Este joven, de 28 años y con dos esposas, cuenta que perdió dos hijos durante la revuelta popular de 2011. Decidió integrar la Guardia Presidencial para "terminar con las milicias que destruyeron el país".

"Queremos pasar a una nueva etapa: la de la construcción del Estado. Creo que la Guardia Presidencial es un muy buen proyecto para comenzar a construir las instituciones", explica.

Las autoridades de transición que se han sucedido desde 2011 han sido incapaces de formar un ejército, una policía y, por lo tanto, de reinstaurar la seguridad en un país tomado por cientos de milicias.

Desde hace algunos meses, el Gobierno de Unidad Nacional (GNA), respaldado por la comunidad internacional, intenta formar esta Guardia Presidencial que deberá, entre otras cosas, proteger a los miembros del Gobierno, las instituciones públicas y las misiones diplomáticas.

- Buenos salarios -

"La comunidad internacional quiere ayudarnos pero, ante la presencia de las milicias, no ha encontrado unas instituciones en las que apoyarse", explica el coronel Adnan al Turki, portavoz de la Guardia Presidencial.

Turki se expresa ante los 200 soldados de la promoción, reunidos en una sala de este centro de formación de Gharyan, 85 kilómetros al sur de Trípoli.

Para motivarlos, les promete "buenos salarios y primas", además de formaciones en el extranjero.

Se espera que la Guardia Presidencial, que se supone que será el núcleo duro de los futuros ejército y policía libios, tenga siete brigadas. La primera promoción cuenta con unos 600 futuros soldados y agentes repartidos en tres centros de formación en Gharyan, Trípoli y Misrata (oeste), explica el coronel Salá al Triki.

Para empezar, la Guardia Presidencial ya cuenta con 500 combatientes operativos reclutados entre los grupos armados para garantizar principalmente la protección del aeropuerto internacional de Trípoli, según el general Mohamad Shtiba.

El GNA recuperó hace poco el control de este aeropuerto, que fue destruido en 2014 tras haber expulsado de allí a milicias rivales.

"Ahora intentamos integrar a los milicianos de manera individual con sólo dos meses de formación, principalmente para inculcarles lo básico de la disciplina militar. La mayoría de ellos realizaron el servicio militar y están curtidos en el combate", asegura el general Shtiba.

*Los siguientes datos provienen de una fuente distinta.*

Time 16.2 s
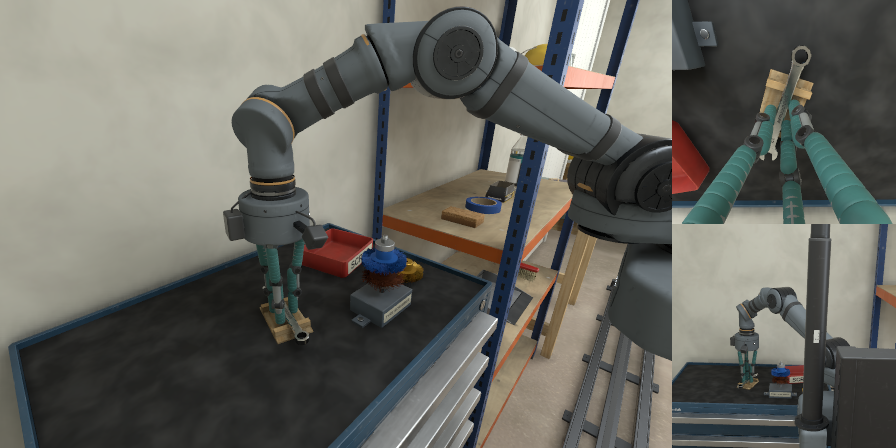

Desde 2011, las autoridades de transición han intentado en numerosas ocasiones integrar a las milicias en las fuerzas regulares. Con ese objetivo, se formó a miles de combatientes en Libia y en el extranjero.

Pero esos milicianos, que cambian su lealtad como quien cambia de camisa, al final acaban uniéndose a milicias formadas en base a cuestiones regionales, tribales o religiosas.

"No vamos a cometer los mismos errores", promete el general Shtiba, sin explicar cómo.